When Jake sits in the therapy room with me it takes a long time before he will make eye contact. In fact, it takes a long time before he raises his eyes and really seems to see the room around him, or me, at all. When I ask him about any experiences of pleasure he had in the past week – a great smell, something beautiful he saw, a delicious treat, physical pleasure – he draws a blank. He looks down and says, "I can’t even imagine what would make me feel good anymore."

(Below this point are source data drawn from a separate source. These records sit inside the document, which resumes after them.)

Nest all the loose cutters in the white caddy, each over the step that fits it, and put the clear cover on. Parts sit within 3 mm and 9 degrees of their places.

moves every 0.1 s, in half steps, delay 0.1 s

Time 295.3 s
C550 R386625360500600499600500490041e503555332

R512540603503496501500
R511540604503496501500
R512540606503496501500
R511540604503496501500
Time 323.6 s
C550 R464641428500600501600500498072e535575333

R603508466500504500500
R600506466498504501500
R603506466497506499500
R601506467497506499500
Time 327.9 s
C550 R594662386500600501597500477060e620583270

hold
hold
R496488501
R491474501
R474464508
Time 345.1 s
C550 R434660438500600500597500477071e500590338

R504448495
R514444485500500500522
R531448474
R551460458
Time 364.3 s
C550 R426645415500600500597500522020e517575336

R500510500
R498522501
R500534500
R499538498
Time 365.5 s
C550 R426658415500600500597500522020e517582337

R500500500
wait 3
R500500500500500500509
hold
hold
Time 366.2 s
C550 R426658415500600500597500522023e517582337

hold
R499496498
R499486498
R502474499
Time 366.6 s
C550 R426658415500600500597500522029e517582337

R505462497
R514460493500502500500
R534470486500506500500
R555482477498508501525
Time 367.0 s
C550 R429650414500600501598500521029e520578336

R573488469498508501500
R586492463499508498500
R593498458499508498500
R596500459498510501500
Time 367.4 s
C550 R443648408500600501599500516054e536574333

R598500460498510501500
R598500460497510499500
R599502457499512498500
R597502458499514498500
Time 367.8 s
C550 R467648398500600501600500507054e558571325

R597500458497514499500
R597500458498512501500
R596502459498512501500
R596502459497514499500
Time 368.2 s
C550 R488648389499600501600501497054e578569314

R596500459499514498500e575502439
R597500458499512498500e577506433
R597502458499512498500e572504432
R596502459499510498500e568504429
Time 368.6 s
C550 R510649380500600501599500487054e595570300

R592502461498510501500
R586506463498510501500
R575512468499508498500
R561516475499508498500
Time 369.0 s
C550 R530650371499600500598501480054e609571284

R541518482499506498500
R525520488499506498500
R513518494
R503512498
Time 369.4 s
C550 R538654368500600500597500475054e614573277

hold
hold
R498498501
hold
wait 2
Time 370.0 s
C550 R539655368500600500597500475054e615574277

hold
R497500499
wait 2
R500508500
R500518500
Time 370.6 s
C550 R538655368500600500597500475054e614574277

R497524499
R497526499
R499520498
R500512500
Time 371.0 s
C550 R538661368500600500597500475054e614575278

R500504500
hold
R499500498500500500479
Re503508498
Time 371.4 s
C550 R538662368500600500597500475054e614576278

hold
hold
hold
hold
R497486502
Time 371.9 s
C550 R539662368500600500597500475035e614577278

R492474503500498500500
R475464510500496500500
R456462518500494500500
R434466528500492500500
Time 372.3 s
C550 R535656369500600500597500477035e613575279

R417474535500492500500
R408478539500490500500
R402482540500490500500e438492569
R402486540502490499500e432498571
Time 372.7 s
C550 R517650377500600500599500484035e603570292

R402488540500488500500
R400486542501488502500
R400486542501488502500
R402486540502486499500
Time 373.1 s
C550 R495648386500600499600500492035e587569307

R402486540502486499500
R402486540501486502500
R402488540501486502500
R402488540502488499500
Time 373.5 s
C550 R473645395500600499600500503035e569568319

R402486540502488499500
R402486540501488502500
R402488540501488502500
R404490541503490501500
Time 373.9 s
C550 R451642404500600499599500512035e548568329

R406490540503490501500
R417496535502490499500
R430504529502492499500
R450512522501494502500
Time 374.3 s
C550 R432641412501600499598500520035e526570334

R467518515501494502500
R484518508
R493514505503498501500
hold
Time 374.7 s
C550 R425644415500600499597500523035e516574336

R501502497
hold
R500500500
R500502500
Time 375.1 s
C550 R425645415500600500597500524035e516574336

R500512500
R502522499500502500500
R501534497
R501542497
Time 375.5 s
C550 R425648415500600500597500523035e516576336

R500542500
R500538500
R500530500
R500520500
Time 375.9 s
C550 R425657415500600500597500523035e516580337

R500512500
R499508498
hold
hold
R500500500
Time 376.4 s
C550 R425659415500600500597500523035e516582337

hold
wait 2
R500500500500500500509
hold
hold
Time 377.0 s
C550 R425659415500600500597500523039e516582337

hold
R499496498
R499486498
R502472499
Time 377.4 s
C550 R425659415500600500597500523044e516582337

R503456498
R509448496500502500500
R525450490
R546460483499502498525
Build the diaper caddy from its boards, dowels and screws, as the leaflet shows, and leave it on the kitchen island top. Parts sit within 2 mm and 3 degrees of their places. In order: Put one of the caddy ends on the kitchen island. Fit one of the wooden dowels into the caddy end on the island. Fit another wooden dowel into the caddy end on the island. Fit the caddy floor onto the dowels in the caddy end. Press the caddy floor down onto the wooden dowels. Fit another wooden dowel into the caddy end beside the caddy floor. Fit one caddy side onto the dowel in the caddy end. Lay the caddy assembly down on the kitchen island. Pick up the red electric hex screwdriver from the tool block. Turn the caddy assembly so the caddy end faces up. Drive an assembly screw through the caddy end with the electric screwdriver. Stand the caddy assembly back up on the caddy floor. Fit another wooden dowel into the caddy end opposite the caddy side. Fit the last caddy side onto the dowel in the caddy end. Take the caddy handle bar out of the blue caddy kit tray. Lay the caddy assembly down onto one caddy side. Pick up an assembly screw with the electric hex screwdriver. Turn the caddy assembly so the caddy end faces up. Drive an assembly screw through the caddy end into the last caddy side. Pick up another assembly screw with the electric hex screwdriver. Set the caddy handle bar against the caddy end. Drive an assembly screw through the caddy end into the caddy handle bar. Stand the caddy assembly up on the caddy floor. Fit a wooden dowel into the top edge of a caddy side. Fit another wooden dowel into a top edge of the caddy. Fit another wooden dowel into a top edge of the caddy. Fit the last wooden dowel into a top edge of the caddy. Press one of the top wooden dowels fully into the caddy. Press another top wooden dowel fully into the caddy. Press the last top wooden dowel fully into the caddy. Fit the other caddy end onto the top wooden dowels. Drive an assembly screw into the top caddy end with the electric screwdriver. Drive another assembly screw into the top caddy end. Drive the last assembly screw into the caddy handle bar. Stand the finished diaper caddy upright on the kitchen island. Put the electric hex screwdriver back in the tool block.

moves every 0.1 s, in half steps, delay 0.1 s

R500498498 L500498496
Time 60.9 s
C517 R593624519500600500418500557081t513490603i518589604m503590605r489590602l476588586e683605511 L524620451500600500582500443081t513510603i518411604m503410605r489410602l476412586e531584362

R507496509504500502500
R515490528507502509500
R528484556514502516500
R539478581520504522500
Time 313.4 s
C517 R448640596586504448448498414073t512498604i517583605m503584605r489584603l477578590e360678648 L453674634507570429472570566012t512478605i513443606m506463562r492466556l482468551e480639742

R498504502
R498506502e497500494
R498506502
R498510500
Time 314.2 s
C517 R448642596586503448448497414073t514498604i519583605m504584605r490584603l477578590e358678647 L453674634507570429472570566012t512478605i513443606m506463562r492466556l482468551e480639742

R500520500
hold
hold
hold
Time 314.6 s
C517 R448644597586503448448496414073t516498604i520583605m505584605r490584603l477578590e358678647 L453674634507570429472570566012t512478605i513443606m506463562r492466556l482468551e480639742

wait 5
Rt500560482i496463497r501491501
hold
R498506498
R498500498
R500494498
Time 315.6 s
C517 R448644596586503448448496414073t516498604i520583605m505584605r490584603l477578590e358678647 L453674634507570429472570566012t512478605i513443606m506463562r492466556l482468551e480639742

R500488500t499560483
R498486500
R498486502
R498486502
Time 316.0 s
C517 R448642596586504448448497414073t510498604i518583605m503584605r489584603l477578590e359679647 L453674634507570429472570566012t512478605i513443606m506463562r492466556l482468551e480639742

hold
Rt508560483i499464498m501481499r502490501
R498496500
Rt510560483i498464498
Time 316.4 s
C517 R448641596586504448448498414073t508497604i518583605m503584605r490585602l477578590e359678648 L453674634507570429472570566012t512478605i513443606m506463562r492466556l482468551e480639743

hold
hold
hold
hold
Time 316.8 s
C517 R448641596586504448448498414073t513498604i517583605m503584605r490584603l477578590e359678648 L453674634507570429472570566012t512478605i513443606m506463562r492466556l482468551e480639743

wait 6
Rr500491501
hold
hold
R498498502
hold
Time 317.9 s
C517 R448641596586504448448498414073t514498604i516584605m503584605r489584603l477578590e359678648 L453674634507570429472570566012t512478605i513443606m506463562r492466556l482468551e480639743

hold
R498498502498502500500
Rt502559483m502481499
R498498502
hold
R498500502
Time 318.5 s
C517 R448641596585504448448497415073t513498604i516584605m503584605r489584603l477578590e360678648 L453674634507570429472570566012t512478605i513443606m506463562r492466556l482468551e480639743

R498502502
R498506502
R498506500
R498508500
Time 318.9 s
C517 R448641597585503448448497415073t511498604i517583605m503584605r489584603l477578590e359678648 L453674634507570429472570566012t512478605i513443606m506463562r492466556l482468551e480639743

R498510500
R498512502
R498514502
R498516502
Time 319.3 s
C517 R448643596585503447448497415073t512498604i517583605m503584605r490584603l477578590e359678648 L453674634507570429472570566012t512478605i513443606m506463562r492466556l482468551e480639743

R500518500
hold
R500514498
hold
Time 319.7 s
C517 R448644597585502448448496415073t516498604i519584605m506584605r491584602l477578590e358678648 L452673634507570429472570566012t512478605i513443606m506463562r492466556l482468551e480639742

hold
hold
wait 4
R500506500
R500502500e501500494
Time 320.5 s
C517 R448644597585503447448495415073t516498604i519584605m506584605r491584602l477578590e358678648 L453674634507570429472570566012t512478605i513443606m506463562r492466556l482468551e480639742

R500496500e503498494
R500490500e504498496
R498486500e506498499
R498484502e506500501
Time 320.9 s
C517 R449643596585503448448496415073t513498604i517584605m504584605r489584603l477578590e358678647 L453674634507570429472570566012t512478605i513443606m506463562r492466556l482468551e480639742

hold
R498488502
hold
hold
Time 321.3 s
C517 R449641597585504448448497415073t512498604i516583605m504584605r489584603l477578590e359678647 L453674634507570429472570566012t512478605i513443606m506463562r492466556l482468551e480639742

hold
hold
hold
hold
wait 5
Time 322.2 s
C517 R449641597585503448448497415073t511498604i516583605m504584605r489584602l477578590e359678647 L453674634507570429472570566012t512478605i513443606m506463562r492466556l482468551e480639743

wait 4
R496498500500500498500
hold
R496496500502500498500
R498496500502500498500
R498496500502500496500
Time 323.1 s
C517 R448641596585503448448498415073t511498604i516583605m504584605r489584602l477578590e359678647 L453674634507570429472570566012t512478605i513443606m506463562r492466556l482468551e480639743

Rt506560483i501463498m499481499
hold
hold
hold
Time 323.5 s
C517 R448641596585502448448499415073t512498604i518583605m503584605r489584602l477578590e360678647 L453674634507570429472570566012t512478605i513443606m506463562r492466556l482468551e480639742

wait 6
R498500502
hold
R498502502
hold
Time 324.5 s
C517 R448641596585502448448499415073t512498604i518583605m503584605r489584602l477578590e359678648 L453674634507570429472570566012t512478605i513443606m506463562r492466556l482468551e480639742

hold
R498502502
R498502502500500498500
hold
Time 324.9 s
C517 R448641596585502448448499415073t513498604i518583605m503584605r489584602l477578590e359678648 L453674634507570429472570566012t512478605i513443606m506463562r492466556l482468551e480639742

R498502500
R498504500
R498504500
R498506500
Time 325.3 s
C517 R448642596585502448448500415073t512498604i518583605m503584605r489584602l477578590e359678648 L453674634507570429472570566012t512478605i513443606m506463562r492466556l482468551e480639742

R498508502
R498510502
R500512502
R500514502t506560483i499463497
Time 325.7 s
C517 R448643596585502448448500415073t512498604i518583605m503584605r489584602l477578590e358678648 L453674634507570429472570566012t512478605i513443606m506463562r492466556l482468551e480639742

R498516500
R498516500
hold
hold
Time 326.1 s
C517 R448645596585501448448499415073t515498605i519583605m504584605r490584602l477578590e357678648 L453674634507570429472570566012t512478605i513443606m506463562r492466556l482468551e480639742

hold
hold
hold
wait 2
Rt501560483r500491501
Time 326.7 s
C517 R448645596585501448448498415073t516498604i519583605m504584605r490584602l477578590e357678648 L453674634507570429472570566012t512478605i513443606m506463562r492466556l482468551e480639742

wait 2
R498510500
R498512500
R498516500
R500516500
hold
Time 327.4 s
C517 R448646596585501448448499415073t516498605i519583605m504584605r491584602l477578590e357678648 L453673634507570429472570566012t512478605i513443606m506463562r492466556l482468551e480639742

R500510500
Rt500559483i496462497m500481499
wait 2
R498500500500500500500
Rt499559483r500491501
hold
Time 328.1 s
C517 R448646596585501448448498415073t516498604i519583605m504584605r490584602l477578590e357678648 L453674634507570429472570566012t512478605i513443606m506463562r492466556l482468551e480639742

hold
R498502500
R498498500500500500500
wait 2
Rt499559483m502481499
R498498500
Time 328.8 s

Loss of Pleasure: Depression, by clinical definition, causes a person to lose interest or enjoyment in things that once pleased them. It can seem like a gradual disconnection from the world, a drawing away from sensations, people, and activities. Depression impacts every area of a man's life and, of course, his sex drive can be affected profoundly.
When people are asked why they have sex, the most common answers, for both men and women, are for pleasure and to feel connected to the other person. What happens when a person's sense of pleasure is critically dampened? Not only may motivation and drive for sexual activity go down, but so do fantasies about sex, which can strengthen one's libido. It is no surprise that many people with depression report decreased sex drives. Add to this the general sense of being overwhelmed, exhaustion, and difficulty functioning through daily activities that may be a part of depression and having sex may become another example in their life of "going through the motions". This can be frustrating for partners who ask, "what can we do to make sex fun for you again?”, and find their depressed partner unable to answer because, like Jake, they have lost connection to their own pleasure.
Self Soothing : We all respond to life stressors, including depression, uniquely. Some men with depression report increased sex drives. They talk about having sex to receive the physical boost and also to feel loved and accepted by another. Indeed, if desired, sex can be a great way to increase feel good chemicals in our bodies such as dopamine, which facilitates pleasure seeking and can aid alertness and energy (Crenshaw, 1996). If it doesn’t feel aversive or overly stressful, having sex or masturbating can be a good choice for enhancing the mood of anyone!
It is a natural impulse to relieve ourselves of negative feelings or uncomfortable situations and we all develop skills for doing this by the time we are young children and add to them over the course of our life. We develop habits that we know make us feel better in the short term. Maybe we learn to distract ourselves with TV, by going for a run, or by eating something sugary. People struggling with depression feel badly most of the time and so their habits for self soothing may become more automatic and entrenched. Some of these habits are genuinely helpful and some end up making things worse. Turning to sex that makes you feel good emotionally and physically is helpful.